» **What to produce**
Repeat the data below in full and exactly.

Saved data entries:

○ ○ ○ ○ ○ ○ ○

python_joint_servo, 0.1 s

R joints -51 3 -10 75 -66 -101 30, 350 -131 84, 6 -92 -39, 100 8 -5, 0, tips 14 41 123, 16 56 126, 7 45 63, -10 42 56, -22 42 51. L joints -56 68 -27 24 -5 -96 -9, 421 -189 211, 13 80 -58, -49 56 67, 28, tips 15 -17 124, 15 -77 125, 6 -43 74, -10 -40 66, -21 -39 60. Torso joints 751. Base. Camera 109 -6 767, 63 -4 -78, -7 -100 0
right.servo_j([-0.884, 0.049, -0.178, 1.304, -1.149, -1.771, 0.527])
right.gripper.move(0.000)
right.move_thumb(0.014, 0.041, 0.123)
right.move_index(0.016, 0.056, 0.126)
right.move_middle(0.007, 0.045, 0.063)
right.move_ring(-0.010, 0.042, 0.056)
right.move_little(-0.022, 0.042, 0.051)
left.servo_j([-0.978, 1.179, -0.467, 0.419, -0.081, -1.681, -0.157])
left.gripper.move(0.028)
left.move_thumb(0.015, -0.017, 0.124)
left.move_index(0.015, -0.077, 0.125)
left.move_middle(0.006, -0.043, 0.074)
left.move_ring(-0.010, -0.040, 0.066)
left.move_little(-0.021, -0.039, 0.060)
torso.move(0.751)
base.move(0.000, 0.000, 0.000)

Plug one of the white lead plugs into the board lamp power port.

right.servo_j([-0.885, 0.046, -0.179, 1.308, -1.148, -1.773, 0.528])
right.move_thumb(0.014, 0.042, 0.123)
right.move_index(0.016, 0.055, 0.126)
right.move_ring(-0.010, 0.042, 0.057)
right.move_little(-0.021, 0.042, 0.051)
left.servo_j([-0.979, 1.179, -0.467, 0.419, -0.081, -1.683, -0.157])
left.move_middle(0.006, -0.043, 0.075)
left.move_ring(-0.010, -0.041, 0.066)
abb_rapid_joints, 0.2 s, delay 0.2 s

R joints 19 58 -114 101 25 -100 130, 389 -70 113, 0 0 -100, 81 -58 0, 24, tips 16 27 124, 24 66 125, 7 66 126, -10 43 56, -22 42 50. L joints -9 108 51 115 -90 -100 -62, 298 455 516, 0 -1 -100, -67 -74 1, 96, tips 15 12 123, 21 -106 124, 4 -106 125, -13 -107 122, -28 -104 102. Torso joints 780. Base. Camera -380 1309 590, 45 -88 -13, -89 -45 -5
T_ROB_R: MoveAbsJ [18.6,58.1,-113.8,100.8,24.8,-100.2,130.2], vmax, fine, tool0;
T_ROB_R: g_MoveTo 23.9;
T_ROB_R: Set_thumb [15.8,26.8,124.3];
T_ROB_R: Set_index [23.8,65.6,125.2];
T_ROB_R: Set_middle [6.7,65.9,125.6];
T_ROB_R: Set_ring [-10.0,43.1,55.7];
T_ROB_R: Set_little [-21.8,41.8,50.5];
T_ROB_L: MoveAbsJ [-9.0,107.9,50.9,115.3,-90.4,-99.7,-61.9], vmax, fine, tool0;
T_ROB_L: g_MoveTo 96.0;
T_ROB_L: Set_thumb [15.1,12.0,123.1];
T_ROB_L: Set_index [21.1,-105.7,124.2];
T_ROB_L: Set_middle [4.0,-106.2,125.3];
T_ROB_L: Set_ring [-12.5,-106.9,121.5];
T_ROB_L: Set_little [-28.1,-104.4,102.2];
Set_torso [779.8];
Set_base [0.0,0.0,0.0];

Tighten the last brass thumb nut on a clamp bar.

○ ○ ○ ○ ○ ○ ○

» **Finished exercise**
python_joint_servo, 0.1 s

R joints -51 3 -10 75 -66 -101 30, 350 -131 84, 6 -92 -39, 100 8 -5, 0, tips 14 41 123, 16 56 126, 7 45 63, -10 42 56, -22 42 51. L joints -56 68 -27 24 -5 -96 -9, 421 -189 211, 13 80 -58, -49 56 67, 28, tips 15 -17 124, 15 -77 125, 6 -43 74, -10 -40 66, -21 -39 60. Torso joints 751. Base. Camera 109 -6 767, 63 -4 -78, -7 -100 0
right.servo_j([-0.884, 0.049, -0.178, 1.304, -1.149, -1.771, 0.527])
right.gripper.move(0.000)
right.move_thumb(0.014, 0.041, 0.123)
right.move_index(0.016, 0.056, 0.126)
right.move_middle(0.007, 0.045, 0.063)
right.move_ring(-0.010, 0.042, 0.056)
right.move_little(-0.022, 0.042, 0.051)
left.servo_j([-0.978, 1.179, -0.467, 0.419, -0.081, -1.681, -0.157])
left.gripper.move(0.028)
left.move_thumb(0.015, -0.017, 0.124)
left.move_index(0.015, -0.077, 0.125)
left.move_middle(0.006, -0.043, 0.074)
left.move_ring(-0.010, -0.040, 0.066)
left.move_little(-0.021, -0.039, 0.060)
torso.move(0.751)
base.move(0.000, 0.000, 0.000)

Plug one of the white lead plugs into the board lamp power port.

right.servo_j([-0.885, 0.046, -0.179, 1.308, -1.148, -1.773, 0.528])
right.move_thumb(0.014, 0.042, 0.123)
right.move_index(0.016, 0.055, 0.126)
right.move_ring(-0.010, 0.042, 0.057)
right.move_little(-0.021, 0.042, 0.051)
left.servo_j([-0.979, 1.179, -0.467, 0.419, -0.081, -1.683, -0.157])
left.move_middle(0.006, -0.043, 0.075)
left.move_ring(-0.010, -0.041, 0.066)
abb_rapid_joints, 0.2 s, delay 0.2 s

R joints 19 58 -114 101 25 -100 130, 389 -70 113, 0 0 -100, 81 -58 0, 24, tips 16 27 124, 24 66 125, 7 66 126, -10 43 56, -22 42 50. L joints -9 108 51 115 -90 -100 -62, 298 455 516, 0 -1 -100, -67 -74 1, 96, tips 15 12 123, 21 -106 124, 4 -106 125, -13 -107 122, -28 -104 102. Torso joints 780. Base. Camera -380 1309 590, 45 -88 -13, -89 -45 -5
T_ROB_R: MoveAbsJ [18.6,58.1,-113.8,100.8,24.8,-100.2,130.2], vmax, fine, tool0;
T_ROB_R: g_MoveTo 23.9;
T_ROB_R: Set_thumb [15.8,26.8,124.3];
T_ROB_R: Set_index [23.8,65.6,125.2];
T_ROB_R: Set_middle [6.7,65.9,125.6];
T_ROB_R: Set_ring [-10.0,43.1,55.7];
T_ROB_R: Set_little [-21.8,41.8,50.5];
T_ROB_L: MoveAbsJ [-9.0,107.9,50.9,115.3,-90.4,-99.7,-61.9], vmax, fine, tool0;
T_ROB_L: g_MoveTo 96.0;
T_ROB_L: Set_thumb [15.1,12.0,123.1];
T_ROB_L: Set_index [21.1,-105.7,124.2];
T_ROB_L: Set_middle [4.0,-106.2,125.3];
T_ROB_L: Set_ring [-12.5,-106.9,121.5];
T_ROB_L: Set_little [-28.1,-104.4,102.2];
Set_torso [779.8];
Set_base [0.0,0.0,0.0];

Tighten the last brass thumb nut on a clamp bar.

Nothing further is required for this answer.